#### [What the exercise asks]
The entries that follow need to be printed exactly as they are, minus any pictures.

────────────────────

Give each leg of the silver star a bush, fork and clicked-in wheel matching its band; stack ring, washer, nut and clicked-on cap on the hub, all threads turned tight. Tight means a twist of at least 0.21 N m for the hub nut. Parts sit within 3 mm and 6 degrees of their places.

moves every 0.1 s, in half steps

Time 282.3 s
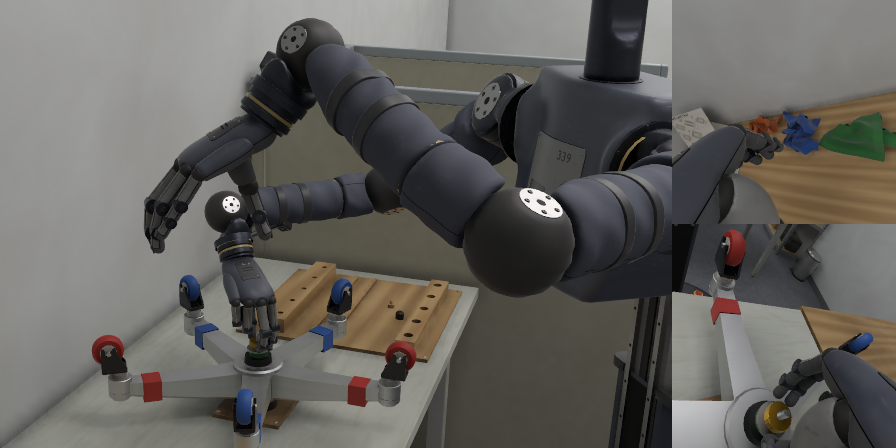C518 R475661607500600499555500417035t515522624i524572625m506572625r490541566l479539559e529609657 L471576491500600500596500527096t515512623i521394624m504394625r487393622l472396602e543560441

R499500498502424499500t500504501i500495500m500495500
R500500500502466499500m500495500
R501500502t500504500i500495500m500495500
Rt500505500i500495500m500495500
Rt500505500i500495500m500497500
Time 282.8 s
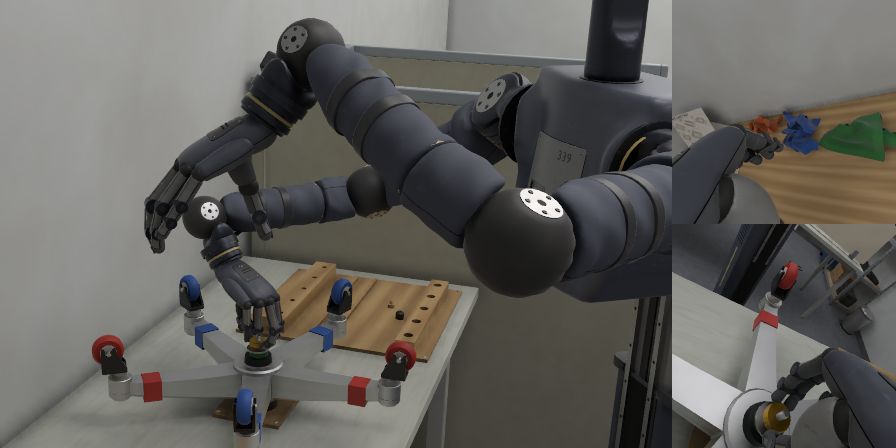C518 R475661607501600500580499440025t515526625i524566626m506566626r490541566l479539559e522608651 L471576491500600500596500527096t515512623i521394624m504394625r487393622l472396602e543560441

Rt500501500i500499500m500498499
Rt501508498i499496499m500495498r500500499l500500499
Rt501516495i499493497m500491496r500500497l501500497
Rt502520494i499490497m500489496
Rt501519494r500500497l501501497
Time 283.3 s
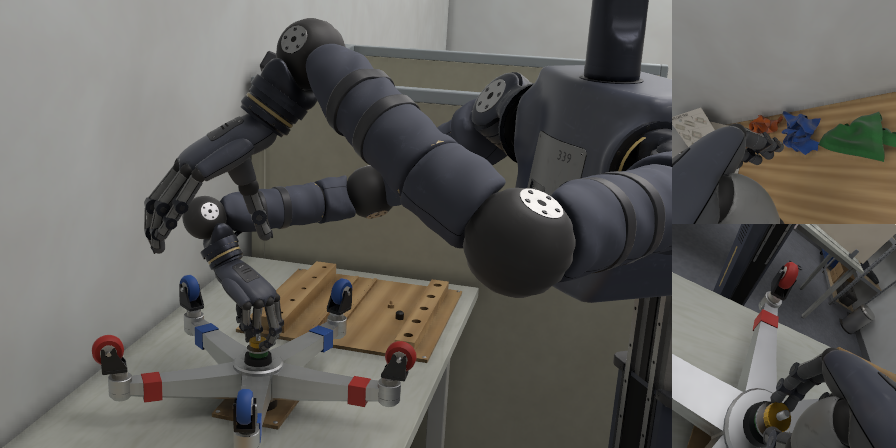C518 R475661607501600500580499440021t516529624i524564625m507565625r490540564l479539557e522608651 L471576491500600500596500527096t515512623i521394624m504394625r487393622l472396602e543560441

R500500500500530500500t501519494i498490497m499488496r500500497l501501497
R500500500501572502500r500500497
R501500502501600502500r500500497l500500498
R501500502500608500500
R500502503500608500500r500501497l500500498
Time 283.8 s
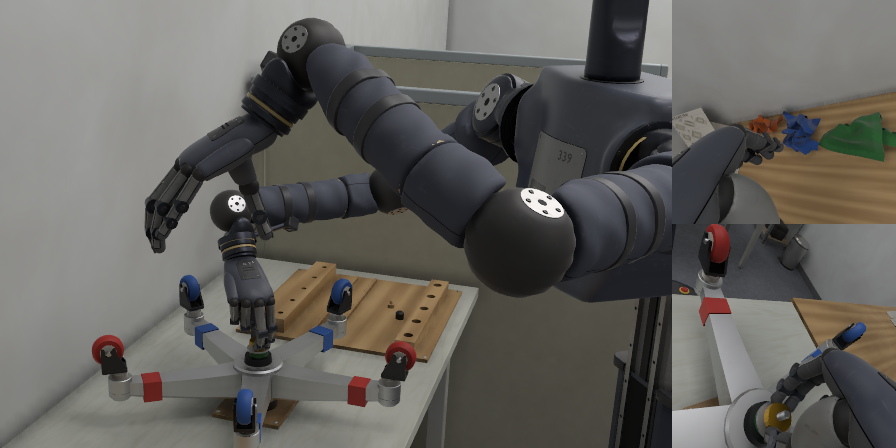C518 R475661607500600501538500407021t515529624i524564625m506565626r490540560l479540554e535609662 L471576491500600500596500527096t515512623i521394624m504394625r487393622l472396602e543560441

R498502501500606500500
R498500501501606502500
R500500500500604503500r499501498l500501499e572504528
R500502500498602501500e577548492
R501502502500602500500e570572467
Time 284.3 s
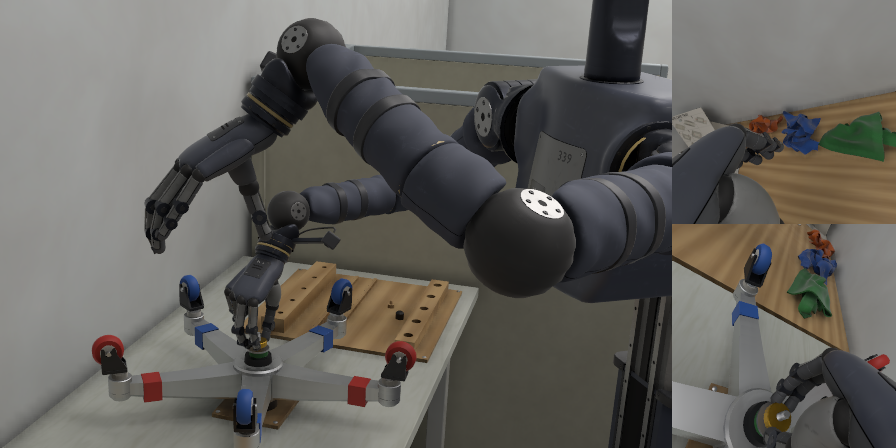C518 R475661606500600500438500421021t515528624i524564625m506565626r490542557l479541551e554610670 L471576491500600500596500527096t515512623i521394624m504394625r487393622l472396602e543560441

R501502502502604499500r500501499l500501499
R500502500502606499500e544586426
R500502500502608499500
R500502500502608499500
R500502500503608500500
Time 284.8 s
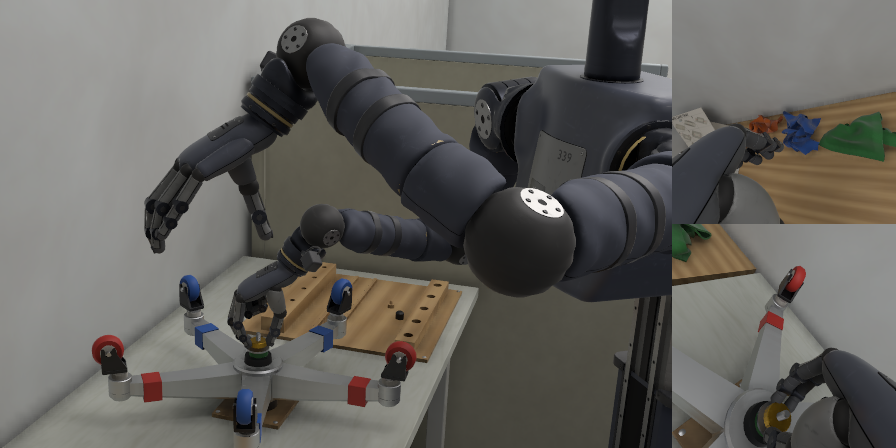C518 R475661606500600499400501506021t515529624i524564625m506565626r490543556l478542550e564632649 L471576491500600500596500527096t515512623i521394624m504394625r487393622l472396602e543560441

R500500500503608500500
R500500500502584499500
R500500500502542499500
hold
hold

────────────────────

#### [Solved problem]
Give each leg of the silver star a bush, fork and clicked-in wheel matching its band; stack ring, washer, nut and clicked-on cap on the hub, all threads turned tight. Tight means a twist of at least 0.21 N m for the hub nut. Parts sit within 3 mm and 6 degrees of their places.

moves every 0.1 s, in half steps

Time 282.3 s
C518 R475661607500600499555500417035t515522624i524572625m506572625r490541566l479539559e529609657 L471576491500600500596500527096t515512623i521394624m504394625r487393622l472396602e543560441

R499500498502424499500t500504501i500495500m500495500
R500500500502466499500m500495500
R501500502t500504500i500495500m500495500
Rt500505500i500495500m500495500
Rt500505500i500495500m500497500
Time 282.8 s
C518 R475661607501600500580499440025t515526625i524566626m506566626r490541566l479539559e522608651 L471576491500600500596500527096t515512623i521394624m504394625r487393622l472396602e543560441

Rt500501500i500499500m500498499
Rt501508498i499496499m500495498r500500499l500500499
Rt501516495i499493497m500491496r500500497l501500497
Rt502520494i499490497m500489496
Rt501519494r500500497l501501497
Time 283.3 s
C518 R475661607501600500580499440021t516529624i524564625m507565625r490540564l479539557e522608651 L471576491500600500596500527096t515512623i521394624m504394625r487393622l472396602e543560441

R500500500500530500500t501519494i498490497m499488496r500500497l501501497
R500500500501572502500r500500497
R501500502501600502500r500500497l500500498
R501500502500608500500
R500502503500608500500r500501497l500500498
Time 283.8 s
C518 R475661607500600501538500407021t515529624i524564625m506565626r490540560l479540554e535609662 L471576491500600500596500527096t515512623i521394624m504394625r487393622l472396602e543560441

R498502501500606500500
R498500501501606502500
R500500500500604503500r499501498l500501499e572504528
R500502500498602501500e577548492
R501502502500602500500e570572467
Time 284.3 s
C518 R475661606500600500438500421021t515528624i524564625m506565626r490542557l479541551e554610670 L471576491500600500596500527096t515512623i521394624m504394625r487393622l472396602e543560441

R501502502502604499500r500501499l500501499
R500502500502606499500e544586426
R500502500502608499500
R500502500502608499500
R500502500503608500500
Time 284.8 s
C518 R475661606500600499400501506021t515529624i524564625m506565626r490543556l478542550e564632649 L471576491500600500596500527096t515512623i521394624m504394625r487393622l472396602e543560441

R500500500503608500500
R500500500502584499500
R500500500502542499500
hold
hold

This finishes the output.